European stock markets posted drops during Friday’s trade, as investors digested the latest in political and economic news, before finishing off for the Christmas break.
The U.K.’s FTSE 100 ended 0.15 percent lower in a shortened session. Germany’s DAX and France’s CAC 40 were trading lower as the U.K. market closed. Spain’s IBEX 35 meanwhile dropped as much as 1.5 percent at the open, before paring some losses. Trading was light across the continent in the last session ahead of the Christmas holiday.
It’s all about politics and economics
Shares pulled back following news coming out of Spain. The region’s stocks fell Friday, after Catalonia’s separatists appeared set to regain power in the region, following local elections that took place Thursday. Catalan leader Carles Puigdemont said that the absolute majority win by the separatists was a victory of the “Catalan republic” over the Spanish state, Reuters reported.
Following the independence vote earlier this year, the news is set to continue to shake up the nation’s political crisis between Catalonia and Madrid. The euro slipped against a number of currencies during trade, including the U.S. dollar and British pound.
Markets have been digesting news surrounding U.S. tax reform, after Congress announced that it had approved an overhaul of the U.S. tax code which looks to cut corporate tax rates. Following the vote, a number of U.S. firms pledged to spend the savings on higher wages and new construction, lifting sentiment on Wall Street and in Asia.
Elsewhere, the U.S. House of Representatives voted Thursday to advance a short-term spending bill in order to fund the government through until mid-January.
Banks tumble
Overall, banks posted big declines Friday, with Spanish lenders falling to the bottom of the index after the Catalonia news emerged.

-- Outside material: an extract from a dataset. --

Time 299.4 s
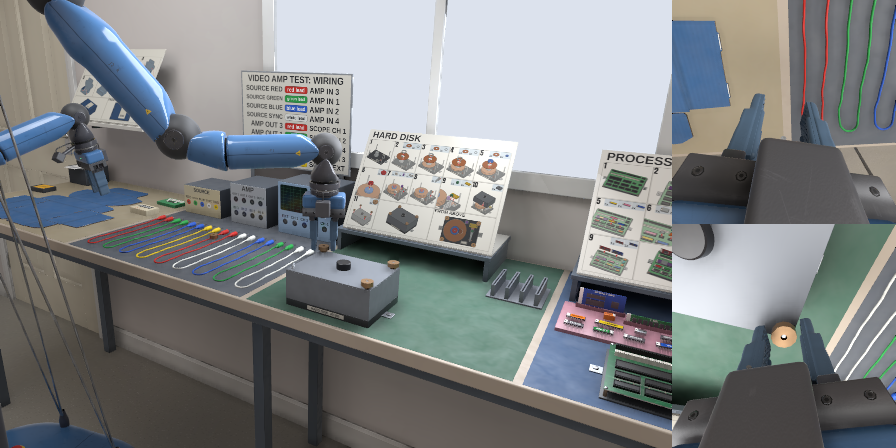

Shortly after 1 p.m. London time, Caixabank, Banco Santander and Banco de Sabadell were all off 2 percent or more, sitting at the bottom of the STOXX 600.
In individual stock news, pharmaceutical firm Roche and Ignyta announced Friday, that they had entered into a definitive merger agreement for Roche to fully acquire the U.S. biotech firm, for $1.7 billion, paying $27.00 per share for Ignyta. Roche dipped into the red during trade.
On Friday, Germany’s innogy announced that it was advancing its strategy in renewables expansion, into the U.S. market, by acquiring an onshore wind pipeline of more than 2 gigawatts. Shares of the energy firm rose near the top of the STOXX 600.
In data news, the Office for National Statistics confirmed that gross domestic product in the U.K. had grown by 0.4 percent on the quarter, highlighting how British households had increased their spending at the slowest annual pace in some 5 years, Reuters reported.